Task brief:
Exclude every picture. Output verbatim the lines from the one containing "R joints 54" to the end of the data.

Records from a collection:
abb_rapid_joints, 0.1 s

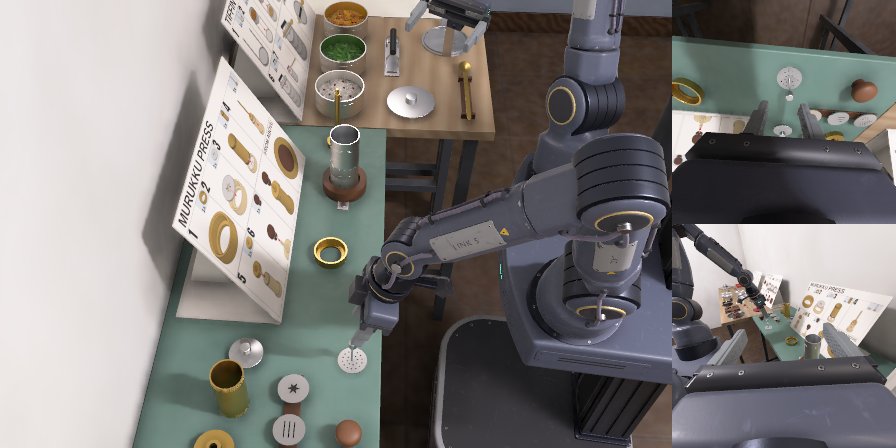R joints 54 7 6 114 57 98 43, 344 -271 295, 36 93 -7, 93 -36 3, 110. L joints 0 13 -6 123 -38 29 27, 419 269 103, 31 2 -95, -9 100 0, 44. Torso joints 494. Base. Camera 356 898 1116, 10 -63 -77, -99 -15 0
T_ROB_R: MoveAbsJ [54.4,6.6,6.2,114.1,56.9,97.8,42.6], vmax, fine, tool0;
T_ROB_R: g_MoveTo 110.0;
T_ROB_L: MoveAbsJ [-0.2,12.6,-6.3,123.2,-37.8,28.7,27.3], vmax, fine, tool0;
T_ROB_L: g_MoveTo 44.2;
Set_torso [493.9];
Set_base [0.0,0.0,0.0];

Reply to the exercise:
R joints 54 7 6 114 57 98 43, 344 -271 295, 36 93 -7, 93 -36 3, 110. L joints 0 13 -6 123 -38 29 27, 419 269 103, 31 2 -95, -9 100 0, 44. Torso joints 494. Base. Camera 356 898 1116, 10 -63 -77, -99 -15 0
T_ROB_R: MoveAbsJ [54.4,6.6,6.2,114.1,56.9,97.8,42.6], vmax, fine, tool0;
T_ROB_R: g_MoveTo 110.0;
T_ROB_L: MoveAbsJ [-0.2,12.6,-6.3,123.2,-37.8,28.7,27.3], vmax, fine, tool0;
T_ROB_L: g_MoveTo 44.2;
Set_torso [493.9];
Set_base [0.0,0.0,0.0];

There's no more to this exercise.